At QCon New York 2017, Yunong Xiao presented "The Paved PaaS to Microservices at Netflix" which discussed how the Netflix Platform as a Service (PaaS) assists with maintaining the balance between the culture of freedom and responsibility and the overall organisational goals of velocity and reliability. The Netflix PaaS team attempts to provide a sensibly configured but customisable "paved road" platform for developers by offering standardised and compatible components, pre-assembling the platform, and by providing extensive automation and tooling.
Xiao, Principal Software Engineer at Netflix, began the talk by referencing the Wikipedia definition of PaaS " ...allows customers to develop, run, and manage applications without the complexity of building and maintaining the infrastructure and platform". Within the Netflix technical stack, functionality provided by the PaaS includes microservice Remote Procedure Calling (RPC), service discovery and registration, operating system, application runtime, configuration, metrics, logging, tracing, dashboards, alerts and stream processing.
At Netflix the backend services are typically deployed onto a Java/JVM runtime which is fronted by an Edge API, but client teams own standalone services that they create in order to meet the needs of their associated end-user delivery technologies like smart TVs, iOS and MS Windows. These services are typically developed using JavaScript and Node.js, and the delivery teams are not necessarily familiar with backend operations and platforms. Netflix famously embraces a culture of freedom and responsibility ("F&R"), and this must be balanced with the overall organisational goals of velocity and reliability. Functionality provided by a PaaS can help with this balance, and this is implemented in three main ways in order to provide a homogenised but configurable "paved road" for developers, including the provision of standardised components, pre-assembled platform, and automation and tooling.
Standardisation can provide consistency, leverage for rapid construction, interoperability, quality guarantees, and easier support. In regards to any failure within the Netflix platform, the Mean Time To Detection (MTTD) and Mean Time To Repair (MTTR) are vital for any consumer-facing services, and standardisation of microservice RPC communication to a single mechanism, such as gRPC, makes instrumenting calls and debugging failure much easier. However, the freedom and responsibility culture at Netflix means that developers must also be free to innovate, experiment and integrate new approaches into the entire technology stack, and so the platform provides a pluggable interface.
The Netflix PaaS attempts to provide all of the required core features pre-assembled "out of the box", which removes the need for copy/paste, and prevents version incompatibilities and missing components. Application, system, and runtime metrics and logs are enabled by default, and provide standardised dashboards to allow any team to debug high-level service issues. The remainder of the bundled functionality is provided as "layers and flavours", and this allows the mix-and-match of required components such as data access, backend and rendering technologies. Semantically versioned implementations of the PaaS also take care of compatibility between libraries, and ensure that components initialise correctly. Platform correctness and upgrades are validated through extensive testing, and the PaaS team "eat their own dog food" by deploying their services onto any new version of the platform.

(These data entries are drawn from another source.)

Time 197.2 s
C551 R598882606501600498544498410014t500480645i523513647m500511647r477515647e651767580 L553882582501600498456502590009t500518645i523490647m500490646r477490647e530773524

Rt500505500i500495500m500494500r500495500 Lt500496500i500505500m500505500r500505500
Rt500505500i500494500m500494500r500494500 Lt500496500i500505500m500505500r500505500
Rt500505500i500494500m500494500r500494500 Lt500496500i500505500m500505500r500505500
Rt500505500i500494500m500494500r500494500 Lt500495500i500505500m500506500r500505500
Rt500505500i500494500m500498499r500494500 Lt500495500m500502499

Applications are deployed to the PaaS using a typical workflow of development, testing (using Jenkins), deployment (via Spinnaker) and operations. The platform provides a CLI for common development tasks, such as environment bootstrap, integration with continuous delivery tooling, and running locally and in the cloud. Local development uses Docker, with JavaScript code being live reloaded within the container and debuggers attached if required. In addition to the testing support provided by the continuous delivery pipelines, the platform also provides first class mocks that allow a developer to test against functionality provided by the platform and simulate and stub required responses.
Pre-configured pipelines for deployment and rollback are also provided, and there is a single command deploy to any stack with automated canary analysis and autoscaling pre-configured. Customisable dashboards and alerting are automatically generated, and operational analytics and tooling such as CPU profiling and core dump analysis are also integrated into the platform tooling.
Additional information on Yunong Xiao's presentation "The Paved PaaS to Microservices at Netflix" can be found on the QCon New York website, and the video recording will be released over the coming months.